![[personal profile]](https://www.dreamwidth.org/img/silk/identity/user.png)
Про остальных. Во-первых, Фарид Тагиев(Афраний) - отделал роль, теперь всячески с ней играется. Как он там радовался, когда у Пилата прошла наконец его вечная голова! Как его самого перекосило, когда он увидел, как Прокуратор мечется после его слов об "оскорблении величия". Как аккуратно рассказывал о казни и погребении, точно зная, что каждое слово - все равно как ножом. Как в последней сцене стоял за Левием и бдил.
Лакомкин-Левий - очень понравился, больше Матошина. Два было очень осмысленных момента - в сцене казни с очень большой болью про то, что "Иешуа его, конечно же, не видел". Остался один (или подумал, что остался один) - и сразу заметался и наделал ошибок. (Зато Распятие в итоге получилось идеальным чисто графически - Крест и фигура перед ним на коленях). И потом - тоже очень осмысленно (Матошин на моей памяти это только один раз подчеркнул) - "Я не одинок!". Для Пилата состояние "одинок" естественно для человека, по дефолту, он это машинально произносит, конечно же Левий одинок. А Левий старается быть с Иешуа - и значит не одинок. Хотя дальше его все равно заносит от боли - и Пилат, тоже еле стоящий на ногах, огрызается в ответ. Ну и последняя сцена между ними - после которой Левий откровенно радостно просил за Пилата, как за знакомого, как за своего. Неудивительно, что он благодарен - они его там вдвоем с Афранием спасают от него же самого. Пилат - резко одергивая и напоминая об Учителе (чего ему это стоит - это вопрос... впрочем, любой разговор о Нем, даже так - это все-таки облегчение. Даже на приговоре, Его имя - это возможность сделать вдох). И Афраний - пресекая в корне идею прямо сейчас кинуться убивать.
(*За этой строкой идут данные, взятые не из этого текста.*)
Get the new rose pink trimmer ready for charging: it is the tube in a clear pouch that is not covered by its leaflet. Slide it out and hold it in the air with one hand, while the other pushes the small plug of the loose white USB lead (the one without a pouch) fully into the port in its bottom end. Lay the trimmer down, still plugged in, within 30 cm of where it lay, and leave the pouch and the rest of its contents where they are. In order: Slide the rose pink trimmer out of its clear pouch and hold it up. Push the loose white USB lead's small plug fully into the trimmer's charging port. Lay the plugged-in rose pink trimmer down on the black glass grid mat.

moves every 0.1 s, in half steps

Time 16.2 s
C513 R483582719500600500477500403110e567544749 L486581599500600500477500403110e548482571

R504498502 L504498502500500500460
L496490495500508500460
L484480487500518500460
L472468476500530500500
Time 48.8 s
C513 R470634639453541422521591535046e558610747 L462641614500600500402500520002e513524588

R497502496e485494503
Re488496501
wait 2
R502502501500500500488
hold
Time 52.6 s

Левий в финале вообще был прекрасен весь. Человек-в-Свете, ставший святым и оставшийся собой, стоящий бесконечно выше этого кривляющегося Воланда.
Иешуа-Задохин. Играть Иешуа - это вообще запредельно сложно, есть единицы, которым эта роль ну хоть как-то удается, а лучшие варианты - это где актерской игры вообще нет никакой, а есть просто зрительные образы - как руки с чашей воды в "Бен-Гуре". Потому что играя "от себя" неизбежно получишь фальшь, а "играть икону" - очень сложно.
Так вот это Иешуа - получается. Потому что все, что он говорит - говорится с уверенностью и спокойным достоинством. Они отлично работают в паре с Пилатом, подчеркивая и усиливая друг друга.
Собственно Мастер с Маргаритой. Мастер-Китаев - наконец-то начал играть и даже понравился. Во-всяком случае история прочлась мрачная, но цельная и осмысленная. История в этот раз была о том, как успешно Воланд провел операцию по изъятию из реальности "Романа о Понтии Пилате" и как поимел в голову и в другие места автора этого романа - чтобы тот больше никогда и ничего не написал.
Мастер безумен. У меня сложилось впечатление, что уж рассказ о лотерейном билете - это точно клинический бред, а все остальное - тоже очень сильно перекореженная больным сознанием реальность, и чем на самом деле был этот подвальчик - неизвестно. О встрече с Маргаритой он рассказывает как о своем грехопадении. Сначала отшатывается от суккубы - нет, ему не нравятся эти цветы, нет, он розы любит! А потом его поражает молния. Тоже очень характерная сцена - Мастер на "так поражает молния" вытягивается, а потом сгибается, пораженный молнией. Маргарита на "так поражает финский нож" убивает кого-то этим ножом, не себя - другого. Потом в клинике с безнадежной надеждой: "Надеюсь, она меня уже забыла". Щас, эта - не забыла, она чуть Азазалло не сожрала, чтобы тебя добыть снова. Это ее видение - свидригайловская банька с пауками, в ней Мастер, и - весь ее, так оно и будет, просто Воланд это обозвал красивым "слушайте беззвучие". Как там свита начинает радоваться, когда она наконец требует себе Мастера! Ну да, у сестры-демоницы сейчас будет пир, может им перепадет.
В общем эта парочка искалеченных безумцев, не знаю, возможно ли в этом варианте истории спасение для них. Разве что Пилат за автора попросит.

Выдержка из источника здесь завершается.